Cuando se analizan las adicciones desde el punto de vista familiar
intenta llegarse más allá de este círculo superficial para encontrar la
función que cumplen como reguladoras de la vida familiar. El
consumo excesivo de alcohol es un instrumento que confiere enorme
poder al bebedor. Por un lado, quien bebe puede permitirse
comportamientos vetados para los demás, pues durante la
intoxicación uno no es responsable de lo que hace y dice. Puesto que
el problema de la bebida es grave, el bebedor recibe mucha atención
de la familia, lo que incluye asumir sus responsabilidades y tareas. Y
aunque parezca paradójico, estabiliza las relaciones de pareja porque
despista de otros conflictos, muchas veces por miedo a provocar el
consumo, o simplemente porque el problema del consumo es más
grave y ensombrece los demás. Quizá esto explique la estabilidad de
las familias con un miembro alcohólico de larga duración.

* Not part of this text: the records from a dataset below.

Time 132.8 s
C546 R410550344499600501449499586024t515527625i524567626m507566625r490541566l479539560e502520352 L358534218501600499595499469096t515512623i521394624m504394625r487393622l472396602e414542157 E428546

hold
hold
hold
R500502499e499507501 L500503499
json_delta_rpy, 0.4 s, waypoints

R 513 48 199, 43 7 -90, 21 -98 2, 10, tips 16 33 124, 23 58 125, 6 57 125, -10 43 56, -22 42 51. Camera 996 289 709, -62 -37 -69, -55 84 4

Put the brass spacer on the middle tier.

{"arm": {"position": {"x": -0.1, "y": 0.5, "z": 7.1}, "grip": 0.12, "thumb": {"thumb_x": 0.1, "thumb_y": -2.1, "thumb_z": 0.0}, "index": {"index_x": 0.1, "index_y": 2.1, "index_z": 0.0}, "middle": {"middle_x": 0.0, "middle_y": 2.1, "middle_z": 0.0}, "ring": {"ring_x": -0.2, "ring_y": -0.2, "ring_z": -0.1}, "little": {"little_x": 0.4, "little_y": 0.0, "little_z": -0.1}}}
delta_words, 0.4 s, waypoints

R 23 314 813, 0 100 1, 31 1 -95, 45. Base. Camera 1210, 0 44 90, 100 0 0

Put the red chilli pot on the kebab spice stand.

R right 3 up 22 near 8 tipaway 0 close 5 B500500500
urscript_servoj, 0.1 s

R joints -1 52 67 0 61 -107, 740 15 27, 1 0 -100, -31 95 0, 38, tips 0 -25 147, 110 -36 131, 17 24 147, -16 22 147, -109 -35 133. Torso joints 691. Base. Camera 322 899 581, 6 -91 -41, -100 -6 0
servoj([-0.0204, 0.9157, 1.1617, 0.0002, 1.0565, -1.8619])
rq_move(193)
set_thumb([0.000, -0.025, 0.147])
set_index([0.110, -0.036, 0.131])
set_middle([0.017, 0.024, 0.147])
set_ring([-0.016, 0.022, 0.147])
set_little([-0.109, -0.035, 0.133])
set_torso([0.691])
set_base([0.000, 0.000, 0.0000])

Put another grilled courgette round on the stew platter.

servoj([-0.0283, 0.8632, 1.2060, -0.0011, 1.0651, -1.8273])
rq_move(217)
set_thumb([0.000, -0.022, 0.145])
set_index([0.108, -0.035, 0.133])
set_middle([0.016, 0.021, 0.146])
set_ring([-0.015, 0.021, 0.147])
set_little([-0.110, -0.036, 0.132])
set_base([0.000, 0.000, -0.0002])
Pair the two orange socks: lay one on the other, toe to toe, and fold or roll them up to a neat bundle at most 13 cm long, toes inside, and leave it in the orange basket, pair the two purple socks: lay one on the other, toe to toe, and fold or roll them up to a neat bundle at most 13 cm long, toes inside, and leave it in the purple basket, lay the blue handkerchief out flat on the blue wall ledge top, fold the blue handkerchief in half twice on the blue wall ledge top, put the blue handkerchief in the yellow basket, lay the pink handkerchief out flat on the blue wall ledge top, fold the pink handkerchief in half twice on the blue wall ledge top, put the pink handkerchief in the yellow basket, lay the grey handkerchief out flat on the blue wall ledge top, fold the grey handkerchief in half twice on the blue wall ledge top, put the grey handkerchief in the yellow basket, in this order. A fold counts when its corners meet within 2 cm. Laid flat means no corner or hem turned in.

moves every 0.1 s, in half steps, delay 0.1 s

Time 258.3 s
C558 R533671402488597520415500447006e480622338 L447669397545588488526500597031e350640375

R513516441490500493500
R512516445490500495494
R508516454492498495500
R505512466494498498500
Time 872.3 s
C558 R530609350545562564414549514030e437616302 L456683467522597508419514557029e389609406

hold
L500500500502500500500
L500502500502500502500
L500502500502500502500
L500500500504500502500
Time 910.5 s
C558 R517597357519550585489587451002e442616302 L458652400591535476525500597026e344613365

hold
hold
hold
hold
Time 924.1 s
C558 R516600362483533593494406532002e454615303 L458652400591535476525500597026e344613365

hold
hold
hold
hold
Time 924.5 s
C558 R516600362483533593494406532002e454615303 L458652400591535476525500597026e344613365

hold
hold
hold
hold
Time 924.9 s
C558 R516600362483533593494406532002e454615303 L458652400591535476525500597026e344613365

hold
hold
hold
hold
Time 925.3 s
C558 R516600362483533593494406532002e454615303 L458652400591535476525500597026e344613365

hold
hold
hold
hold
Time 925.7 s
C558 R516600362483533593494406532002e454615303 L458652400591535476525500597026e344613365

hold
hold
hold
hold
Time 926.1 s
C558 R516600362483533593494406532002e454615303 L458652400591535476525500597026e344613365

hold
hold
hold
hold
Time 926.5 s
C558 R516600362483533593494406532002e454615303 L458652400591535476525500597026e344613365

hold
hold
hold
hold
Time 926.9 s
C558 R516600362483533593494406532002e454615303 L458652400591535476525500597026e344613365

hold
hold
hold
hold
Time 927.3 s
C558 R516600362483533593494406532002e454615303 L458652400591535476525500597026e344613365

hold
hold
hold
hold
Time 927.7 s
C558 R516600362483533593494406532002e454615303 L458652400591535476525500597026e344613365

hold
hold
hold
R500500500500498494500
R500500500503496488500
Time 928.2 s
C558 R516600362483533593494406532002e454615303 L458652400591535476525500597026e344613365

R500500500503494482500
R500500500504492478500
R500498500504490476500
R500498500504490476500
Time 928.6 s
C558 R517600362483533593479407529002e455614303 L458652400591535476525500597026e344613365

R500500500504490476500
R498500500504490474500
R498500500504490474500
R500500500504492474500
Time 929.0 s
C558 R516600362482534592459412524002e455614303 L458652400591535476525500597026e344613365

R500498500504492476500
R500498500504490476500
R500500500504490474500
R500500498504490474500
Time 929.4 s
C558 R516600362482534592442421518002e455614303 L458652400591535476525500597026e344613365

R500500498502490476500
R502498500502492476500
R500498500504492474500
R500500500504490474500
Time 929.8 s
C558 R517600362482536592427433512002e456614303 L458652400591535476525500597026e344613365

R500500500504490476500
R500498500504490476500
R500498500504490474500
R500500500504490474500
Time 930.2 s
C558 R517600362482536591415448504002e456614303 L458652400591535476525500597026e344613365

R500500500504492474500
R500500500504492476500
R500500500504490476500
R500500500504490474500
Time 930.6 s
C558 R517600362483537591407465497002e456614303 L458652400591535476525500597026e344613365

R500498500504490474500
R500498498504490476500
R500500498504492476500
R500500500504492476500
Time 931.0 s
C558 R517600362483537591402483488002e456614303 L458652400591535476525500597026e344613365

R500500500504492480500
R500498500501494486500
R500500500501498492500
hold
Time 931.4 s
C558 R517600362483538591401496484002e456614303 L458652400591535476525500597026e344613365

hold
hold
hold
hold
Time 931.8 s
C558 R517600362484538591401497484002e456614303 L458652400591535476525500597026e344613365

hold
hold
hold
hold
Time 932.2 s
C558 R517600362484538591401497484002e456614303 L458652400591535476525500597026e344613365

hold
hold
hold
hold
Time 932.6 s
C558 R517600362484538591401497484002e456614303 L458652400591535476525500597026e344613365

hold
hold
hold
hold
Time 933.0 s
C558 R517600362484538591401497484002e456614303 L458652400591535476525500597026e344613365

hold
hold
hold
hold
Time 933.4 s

En el caso de Carlota y Julián, ella se encuentra ante la decisión de
seguir con la carga que supone la bebida o romper la relación. Un
terapeuta sistémico se interesaría tal vez por las cosas que podría
hacer Carlota durante los próximos dos fines de semana para
provocarle a Julián un exceso de bebida, y quizá le pediría como
tarea entre sesiones que lo intentara al menos una vez. Si Julián
estuviera también presente en la consulta, podría recibir la indicación
de averiguar, de entre todas las cosas que Carlota haga durante los
fines de semana, cuáles de ellas son “los deberes”, es decir, cuales
están deliberadamente destinadas a hacerle beber (este es un
excelente ejemplo de cómo una prescripción a dos implicados en el
mismo problema es incomparablemente más potente que la
prescripción a uno solo de ellos). La situación en la que les coloca el
terapeuta con este mandato desmantela el trascurso habitual de la
conducta de beber de Julián, lo que obliga a ambos a posicionarse
ante el problema de una forma diferente. De esa nueva posición
dependerá lo que ocurra en la sesión siguiente.

[8] El concepto de psicopatología como pobreza en las posibilidades de reacción no es


exclusivo de las terapias humanistas. La terapia ACT lo recoge y sistematiza con el nombre
de trastorno de evitación experiencial (Luciano y Hayes, 2001).